Collaborative filtering is the family of techniques that recommends items to a person based not on the content of the items but on the recorded behavior of many other people. The central assumption, stated plainly in the 1994 GroupLens paper, is that people who agreed in the past will tend to agree in the future. If many users who rated the same movies as you also loved a film you have not seen, the system predicts you will love it too.
There are two main flavors. User-based collaborative filtering finds people similar to you and recommends what they liked - the approach GroupLens used. Item-based (or item-to-item) collaborative filtering, popularized by Amazon in the early 2000s, instead computes which items tend to be bought or rated together, then recommends items related to the ones you already chose. Amazon’s engineers found that the item-based version scaled far better, because the catalog of item-to-item relationships could be computed offline and the per-user recommendation was then fast.

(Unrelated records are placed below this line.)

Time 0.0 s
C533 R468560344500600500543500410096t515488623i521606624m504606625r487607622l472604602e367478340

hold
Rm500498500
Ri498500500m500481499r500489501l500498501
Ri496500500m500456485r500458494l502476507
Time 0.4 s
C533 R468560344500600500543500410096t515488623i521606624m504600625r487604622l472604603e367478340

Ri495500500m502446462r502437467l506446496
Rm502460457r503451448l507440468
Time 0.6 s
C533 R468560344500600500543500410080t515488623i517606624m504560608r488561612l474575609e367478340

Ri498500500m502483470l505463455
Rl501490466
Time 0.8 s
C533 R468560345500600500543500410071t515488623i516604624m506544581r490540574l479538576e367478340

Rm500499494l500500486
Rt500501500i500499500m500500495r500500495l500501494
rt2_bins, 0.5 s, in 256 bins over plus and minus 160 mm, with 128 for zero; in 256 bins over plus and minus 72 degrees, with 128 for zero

Collaborative filtering needs only an interaction matrix - who interacted with what - and no description of the items themselves, which is both its strength and its weakness. It works across any domain where enough people leave behavior traces, but it struggles with the cold-start problem: a brand-new item with no ratings, or a brand-new user with no history, cannot be placed. Later systems combined collaborative filtering with content features and, eventually, deep learning to address this.
Why business readers should care: collaborative filtering is the quiet workhorse behind most “you might also like” features in retail, streaming, and social platforms. It turns the accumulated clicks and purchases of a customer base into an asset that improves with scale, which is part of why large platforms are hard to dislodge.